The standard deviation of a linear sum of independent variables
Adding the standard deviations (errors) together is not the typical way to compute the standard deviation (error) of a linear sum (the parameter $\bar{X}_1-\bar{X}_2$ can be considered as a linear sum where one of the two is multiplied by a factor $-1$) See also: Sum of uncorrelated variables
So the following are true for independent $\bar{X}_1$ and $\bar{X}_2$:
$$\begin{array}{} \text{Var}(\bar{X}_1-\bar{X}_2) &=& \text{Var}(\bar{X}_1) + \text{Var}(\bar{X}_2)\\ \sigma_{\bar{X}_1-\bar{X}_2}^2 &=& \sigma_{\bar{X}_1}^2+\sigma_{\bar{X}_2}^2\\ \sigma_{\bar{X}_1-\bar{X}_2} &=& \sqrt{\sigma_{\bar{X}_1}^2+\sigma_{\bar{X}_2}^2}\\ \text{S.E.}(\bar{X}_1-\bar{X}_2) &=& \sqrt{\text{S.E.}(\bar{X}_1)^2 + \text{S.E.}(\bar{X}_2)^2}\\ \end{array}$$
But not
$$\text{S.E.}(\bar{X}_1-\bar{X}_2) \neq {\text{S.E.}(\bar{X}_1) + \text{S.E.}(\bar{X}_2)}$$
'Correct' formula for comparing the difference in the mean of two samples
For a t-test to compare the difference in means of two populations, you should be using a formula like
In the simplest case: $$t = \frac{\bar{X}_1 - \bar{X}_2}{\sqrt{SE_1^2+SE_2^2}}$$ this is when we consider the variances to be unequal or when the sample sizes are equal.
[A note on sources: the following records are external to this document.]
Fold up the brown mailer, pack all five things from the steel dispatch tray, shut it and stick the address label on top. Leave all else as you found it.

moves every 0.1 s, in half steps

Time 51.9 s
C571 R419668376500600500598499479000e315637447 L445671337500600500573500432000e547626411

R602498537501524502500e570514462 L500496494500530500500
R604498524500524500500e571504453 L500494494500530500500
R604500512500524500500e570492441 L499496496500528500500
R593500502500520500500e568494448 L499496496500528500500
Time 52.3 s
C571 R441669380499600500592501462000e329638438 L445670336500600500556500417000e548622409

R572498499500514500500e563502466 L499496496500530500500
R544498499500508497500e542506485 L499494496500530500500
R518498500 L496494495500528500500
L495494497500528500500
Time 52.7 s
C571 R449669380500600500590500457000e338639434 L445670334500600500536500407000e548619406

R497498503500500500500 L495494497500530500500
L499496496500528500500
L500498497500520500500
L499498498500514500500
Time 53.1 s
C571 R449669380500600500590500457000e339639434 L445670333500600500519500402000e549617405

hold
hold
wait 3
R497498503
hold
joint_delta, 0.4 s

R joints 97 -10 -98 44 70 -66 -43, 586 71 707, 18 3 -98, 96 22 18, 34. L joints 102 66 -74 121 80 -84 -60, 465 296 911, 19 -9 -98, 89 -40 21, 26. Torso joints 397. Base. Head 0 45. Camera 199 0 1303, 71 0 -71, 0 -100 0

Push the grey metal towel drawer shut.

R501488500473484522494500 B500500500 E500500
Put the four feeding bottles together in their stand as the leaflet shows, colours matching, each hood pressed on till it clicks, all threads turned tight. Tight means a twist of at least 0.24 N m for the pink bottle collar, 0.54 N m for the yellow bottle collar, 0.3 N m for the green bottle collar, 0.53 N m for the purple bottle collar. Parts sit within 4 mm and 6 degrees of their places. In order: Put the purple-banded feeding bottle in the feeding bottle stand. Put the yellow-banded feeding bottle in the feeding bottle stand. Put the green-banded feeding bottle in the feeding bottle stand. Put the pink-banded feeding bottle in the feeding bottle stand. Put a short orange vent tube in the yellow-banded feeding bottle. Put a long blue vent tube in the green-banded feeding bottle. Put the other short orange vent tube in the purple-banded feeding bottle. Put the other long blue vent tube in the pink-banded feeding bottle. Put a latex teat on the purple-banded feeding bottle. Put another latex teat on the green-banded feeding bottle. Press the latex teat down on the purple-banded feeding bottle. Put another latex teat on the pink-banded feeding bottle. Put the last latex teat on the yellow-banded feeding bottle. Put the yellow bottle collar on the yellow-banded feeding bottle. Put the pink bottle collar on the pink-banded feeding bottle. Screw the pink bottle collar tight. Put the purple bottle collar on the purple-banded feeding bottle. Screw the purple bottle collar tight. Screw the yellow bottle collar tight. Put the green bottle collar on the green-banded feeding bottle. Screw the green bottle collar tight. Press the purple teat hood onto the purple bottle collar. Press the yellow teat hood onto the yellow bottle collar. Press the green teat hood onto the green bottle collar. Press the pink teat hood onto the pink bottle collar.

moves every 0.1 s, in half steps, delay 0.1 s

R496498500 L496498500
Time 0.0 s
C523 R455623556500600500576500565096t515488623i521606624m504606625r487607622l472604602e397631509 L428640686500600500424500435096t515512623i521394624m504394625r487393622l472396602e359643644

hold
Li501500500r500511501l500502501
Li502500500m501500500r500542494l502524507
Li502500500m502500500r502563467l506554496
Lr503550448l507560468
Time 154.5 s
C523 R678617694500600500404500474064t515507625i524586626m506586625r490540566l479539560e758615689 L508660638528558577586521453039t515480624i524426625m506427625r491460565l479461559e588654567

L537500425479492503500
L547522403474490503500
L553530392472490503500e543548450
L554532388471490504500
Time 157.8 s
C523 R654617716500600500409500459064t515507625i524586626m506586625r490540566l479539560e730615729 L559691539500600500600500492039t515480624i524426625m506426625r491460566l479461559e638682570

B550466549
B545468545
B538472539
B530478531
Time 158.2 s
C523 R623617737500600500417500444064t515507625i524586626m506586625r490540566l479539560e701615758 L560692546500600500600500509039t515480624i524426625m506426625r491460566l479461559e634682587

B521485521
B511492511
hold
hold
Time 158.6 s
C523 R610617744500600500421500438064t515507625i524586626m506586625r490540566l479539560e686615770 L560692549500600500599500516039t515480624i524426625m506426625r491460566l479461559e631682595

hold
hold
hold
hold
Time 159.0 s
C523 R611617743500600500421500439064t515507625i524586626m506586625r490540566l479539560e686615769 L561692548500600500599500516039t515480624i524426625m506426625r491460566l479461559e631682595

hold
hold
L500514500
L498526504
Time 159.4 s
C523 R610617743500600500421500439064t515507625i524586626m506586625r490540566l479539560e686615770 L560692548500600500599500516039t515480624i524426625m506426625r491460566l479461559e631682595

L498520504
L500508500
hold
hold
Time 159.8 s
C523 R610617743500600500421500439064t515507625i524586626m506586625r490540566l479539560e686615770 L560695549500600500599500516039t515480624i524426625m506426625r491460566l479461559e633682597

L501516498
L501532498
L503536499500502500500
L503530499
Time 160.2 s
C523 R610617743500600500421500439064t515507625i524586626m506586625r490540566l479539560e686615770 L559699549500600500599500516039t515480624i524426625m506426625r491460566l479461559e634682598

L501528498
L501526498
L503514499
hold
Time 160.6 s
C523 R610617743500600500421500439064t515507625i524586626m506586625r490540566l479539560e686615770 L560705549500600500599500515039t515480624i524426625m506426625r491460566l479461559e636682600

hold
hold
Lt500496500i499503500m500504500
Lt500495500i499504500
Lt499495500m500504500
If the sample sizes are different and you consider the variance of the populations to be equal, then you can estimate the variances for both samples together instead of separately, and use one of many formulae for the pooled variance like
$$s_p = \sqrt{\frac{(n_1-1)s_1^2 +(n_2-1)s_2^2}{n_1+n_2-2}}$$
with $$t = \frac{\bar{X}_1 - \bar{X}_2}{s_p \sqrt{\frac{1}{n_1}+\frac{1}{n_2}}}$$
and with $SE_1 = s_1/\sqrt{n_1}$ and $SE_2 = s_2/\sqrt{n_2}$ you get
$$t = \frac{\bar{X}_1 - \bar{X}_2}{\sqrt{\frac{n_1+n_2}{n_1+n_2-2} \left( \frac{n_1-1}{n_2} SE_1^2 + \frac{n_2-1}{n_1} SE_2^2 \right)}}$$
Note that the value $\sqrt{SE_1^2+SE_2^2}$ is smaller than $SE_1+SE_2$, therefore $t>z_{overlap}$.
Sidenotes:
In the case of the pooled variance, you might have a situation - although it is rare - that the variance of the larger sample is larger than the variance of the smaller sample, and then it is possible that $t<z_{overlap}$.
Instead of z-values and a z-test you are actually doing (should be doing) a t-test. So it might be that the levels on which you base the confidence intervals for the error bars (like '95% is equivalent to 2 times the standard error') will be different for the t-test. To be fair, to compare apples with apples, you should use the same standard and base the confidence levels for the error bars on a t-test as well. So let's assume that also for the t-test the boundary level that relates to 95% is equal to or less than 2 (this is the case for sample sizes larger than 60).
If this $t \geq 2$ then the difference is significant (at a 5% level).
The standard error of the difference between two variables is not the sum of standard errors of each variable. This sum is overestimating the error for the difference and will be too conservative (too often claim there is no significant difference).
So $t>z_{overlap}$ and may lead to a significant difference while the error bars have overlap. You do not need non-overlapping error bars in order to have a significant difference. This overlap is a stricter requirement and happens when the p-value is $\leq 0.05$ (and it will often be a lower p-value).